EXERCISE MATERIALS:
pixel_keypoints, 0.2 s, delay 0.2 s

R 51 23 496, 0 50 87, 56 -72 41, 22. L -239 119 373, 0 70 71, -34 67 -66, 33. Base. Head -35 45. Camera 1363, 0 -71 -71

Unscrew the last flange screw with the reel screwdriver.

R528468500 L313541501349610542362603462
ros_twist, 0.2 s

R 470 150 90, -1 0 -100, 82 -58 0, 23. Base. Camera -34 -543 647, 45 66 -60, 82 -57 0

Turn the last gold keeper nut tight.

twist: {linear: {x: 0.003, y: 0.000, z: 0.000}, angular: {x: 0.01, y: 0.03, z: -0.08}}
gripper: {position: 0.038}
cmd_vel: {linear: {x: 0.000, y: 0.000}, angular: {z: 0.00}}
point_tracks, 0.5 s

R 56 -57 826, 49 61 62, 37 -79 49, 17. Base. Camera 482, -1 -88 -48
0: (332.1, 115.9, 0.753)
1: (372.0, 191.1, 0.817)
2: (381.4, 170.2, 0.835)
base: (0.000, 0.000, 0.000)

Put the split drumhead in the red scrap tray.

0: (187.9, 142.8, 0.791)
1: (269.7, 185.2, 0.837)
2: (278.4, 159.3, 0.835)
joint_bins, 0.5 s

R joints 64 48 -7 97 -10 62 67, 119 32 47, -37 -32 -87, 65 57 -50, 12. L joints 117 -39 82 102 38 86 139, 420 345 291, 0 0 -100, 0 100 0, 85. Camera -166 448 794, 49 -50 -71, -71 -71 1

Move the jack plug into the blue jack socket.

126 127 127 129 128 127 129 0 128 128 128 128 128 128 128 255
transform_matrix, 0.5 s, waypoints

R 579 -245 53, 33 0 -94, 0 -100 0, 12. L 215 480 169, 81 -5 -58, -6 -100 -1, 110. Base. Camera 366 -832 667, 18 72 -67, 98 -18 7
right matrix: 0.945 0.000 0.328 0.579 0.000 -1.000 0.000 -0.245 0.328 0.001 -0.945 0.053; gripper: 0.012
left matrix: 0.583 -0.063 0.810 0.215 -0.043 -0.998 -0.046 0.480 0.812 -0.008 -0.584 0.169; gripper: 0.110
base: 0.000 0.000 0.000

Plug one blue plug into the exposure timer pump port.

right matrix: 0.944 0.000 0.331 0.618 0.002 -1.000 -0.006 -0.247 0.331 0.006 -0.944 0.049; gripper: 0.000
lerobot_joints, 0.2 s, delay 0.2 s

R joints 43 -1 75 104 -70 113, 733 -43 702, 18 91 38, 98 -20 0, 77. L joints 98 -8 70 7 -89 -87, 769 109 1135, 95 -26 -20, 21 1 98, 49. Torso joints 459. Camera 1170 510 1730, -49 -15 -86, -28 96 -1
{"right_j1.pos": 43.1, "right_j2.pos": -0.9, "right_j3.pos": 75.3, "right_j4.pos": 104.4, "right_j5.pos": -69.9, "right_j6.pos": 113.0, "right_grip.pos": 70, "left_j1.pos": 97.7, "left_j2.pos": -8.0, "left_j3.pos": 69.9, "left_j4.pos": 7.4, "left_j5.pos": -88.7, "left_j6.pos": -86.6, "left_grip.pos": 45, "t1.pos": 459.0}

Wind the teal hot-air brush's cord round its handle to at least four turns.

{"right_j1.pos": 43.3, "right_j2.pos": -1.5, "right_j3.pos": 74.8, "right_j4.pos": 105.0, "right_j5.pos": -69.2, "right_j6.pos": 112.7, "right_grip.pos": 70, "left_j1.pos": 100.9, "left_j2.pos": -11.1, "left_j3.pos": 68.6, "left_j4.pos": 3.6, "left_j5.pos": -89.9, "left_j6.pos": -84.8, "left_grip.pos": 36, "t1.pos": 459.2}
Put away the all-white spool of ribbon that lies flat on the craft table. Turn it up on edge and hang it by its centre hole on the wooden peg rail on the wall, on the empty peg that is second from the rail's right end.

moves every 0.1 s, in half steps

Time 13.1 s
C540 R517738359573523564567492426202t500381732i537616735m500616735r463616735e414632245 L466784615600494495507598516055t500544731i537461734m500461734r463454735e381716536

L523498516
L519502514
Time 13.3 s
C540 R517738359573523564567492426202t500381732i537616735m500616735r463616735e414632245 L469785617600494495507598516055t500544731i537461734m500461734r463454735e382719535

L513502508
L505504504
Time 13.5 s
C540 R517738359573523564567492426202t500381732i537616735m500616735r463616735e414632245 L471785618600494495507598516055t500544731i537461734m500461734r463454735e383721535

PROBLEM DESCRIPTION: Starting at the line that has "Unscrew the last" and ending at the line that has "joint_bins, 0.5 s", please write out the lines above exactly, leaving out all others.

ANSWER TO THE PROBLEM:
Unscrew the last flange screw with the reel screwdriver.

R528468500 L313541501349610542362603462
ros_twist, 0.2 s

R 470 150 90, -1 0 -100, 82 -58 0, 23. Base. Camera -34 -543 647, 45 66 -60, 82 -57 0

Turn the last gold keeper nut tight.

twist: {linear: {x: 0.003, y: 0.000, z: 0.000}, angular: {x: 0.01, y: 0.03, z: -0.08}}
gripper: {position: 0.038}
cmd_vel: {linear: {x: 0.000, y: 0.000}, angular: {z: 0.00}}
point_tracks, 0.5 s

R 56 -57 826, 49 61 62, 37 -79 49, 17. Base. Camera 482, -1 -88 -48
0: (332.1, 115.9, 0.753)
1: (372.0, 191.1, 0.817)
2: (381.4, 170.2, 0.835)
base: (0.000, 0.000, 0.000)

Put the split drumhead in the red scrap tray.

0: (187.9, 142.8, 0.791)
1: (269.7, 185.2, 0.837)
2: (278.4, 159.3, 0.835)
joint_bins, 0.5 s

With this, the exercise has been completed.